Восхищаюсь корейцами. Уверенно шагают. Громко о себе заявляют. Во всех сферах. Напористы. Деловиты. И татары постоянно на виду. Предприимчивый народ. И уйгуры дают о себе знать. И русские пошумливают. А немцы будто дали обет молчания. «Hänschen klein geht alein in die ganze Welt hinein»… И на страницах «DAZ» немцы самые робкие. Словно их ничто не интересует. Основной контингент укатил в Фатерланд, а оставшиеся стараются не дышать. От них ни холодно, ни жарко. В стране что-то происходит, а у них хата совсем уж с краю. Меня это обескураживает, угнетает. Лично я общаюсь только с академиками Боссом и Гессеном. Может, и я самоотстранился, ушел в казахскую степь, довольствуюсь русской и казахской струнами своей измочаленной души?

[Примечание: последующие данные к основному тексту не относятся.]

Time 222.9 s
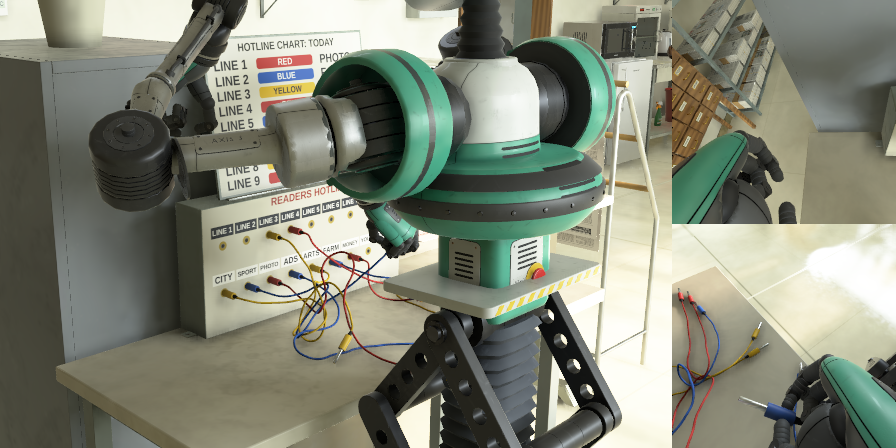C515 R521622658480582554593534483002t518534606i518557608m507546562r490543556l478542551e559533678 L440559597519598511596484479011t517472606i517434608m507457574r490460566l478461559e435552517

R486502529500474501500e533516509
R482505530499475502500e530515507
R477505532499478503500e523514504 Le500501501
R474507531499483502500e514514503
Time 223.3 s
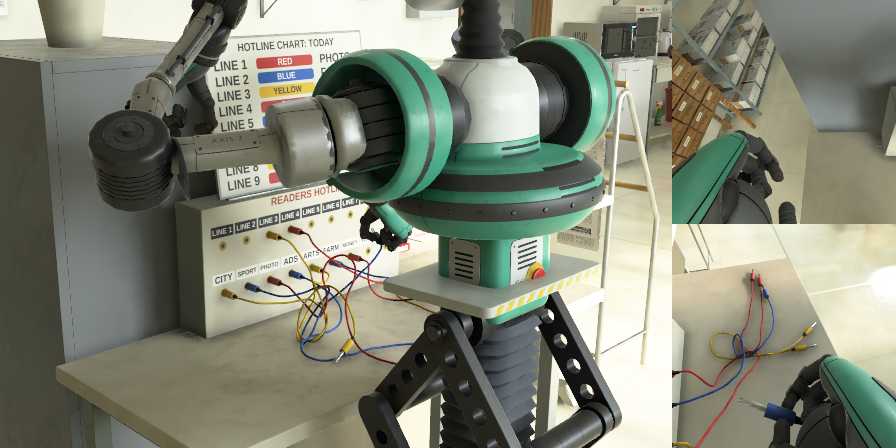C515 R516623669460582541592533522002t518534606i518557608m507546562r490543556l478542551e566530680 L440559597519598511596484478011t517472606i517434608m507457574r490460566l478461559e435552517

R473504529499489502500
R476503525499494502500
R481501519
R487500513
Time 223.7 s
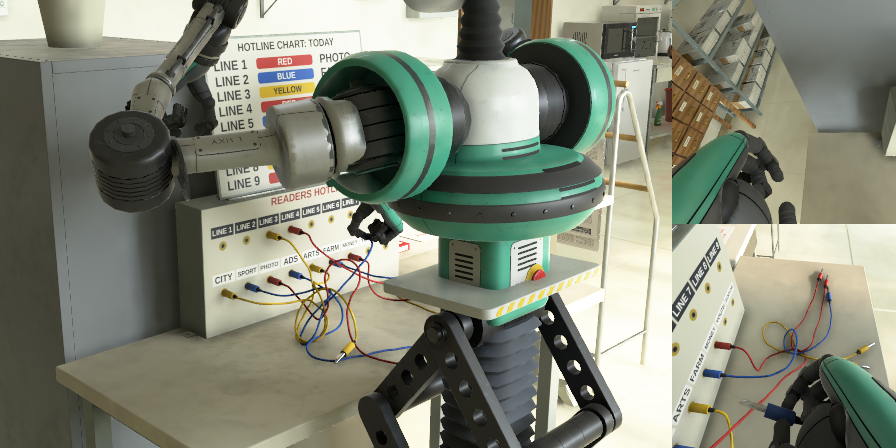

— Чем намерены заниматься в дальнейшем?

— В дневниках Льва Толстого встречается сокращенное словосочетание «е. б. ж.» — «если буду жить». Надо — повторюсь издать восемь накопившихся рукописей, а далее «е. б. ж.» — буду писать рецензии, статьи, давать интервью и, может, переводить казахскую прозу на русский язык. Изначально я ведь переводчик. В последние годы отошел от этого занятия. А в казахской литературе есть достойные вещи, которые надо бы переводить на русский и другие языки. Надо бы обработать и издать тысячи писем моих немецких коллег, которых ныне уже нет. Я ведь свои бумаги понемногу сдаю в Президентский архив, с которым у меня заключен договор: обещает хранить мои бумаги в течение 70 лет после меня.

— Много сдали?

— Мешка два-три. Несколько тысяч документов. Исследователи, диссертанты ими пользуются. Кое-что сдал в Республиканский музей книги, в Петропавловский краеведческий музей

— Написано о вас

— Изрядно. Около 400 статей. Две монографии, одна биографическая повесть в казахстанской серии «ЖЗЛ». Защищены три кандидатские диссертации, несколько курсовых и дипломных работ. Снято два документальных фильма Жанны Ахматовой и Игоря Гонопольского.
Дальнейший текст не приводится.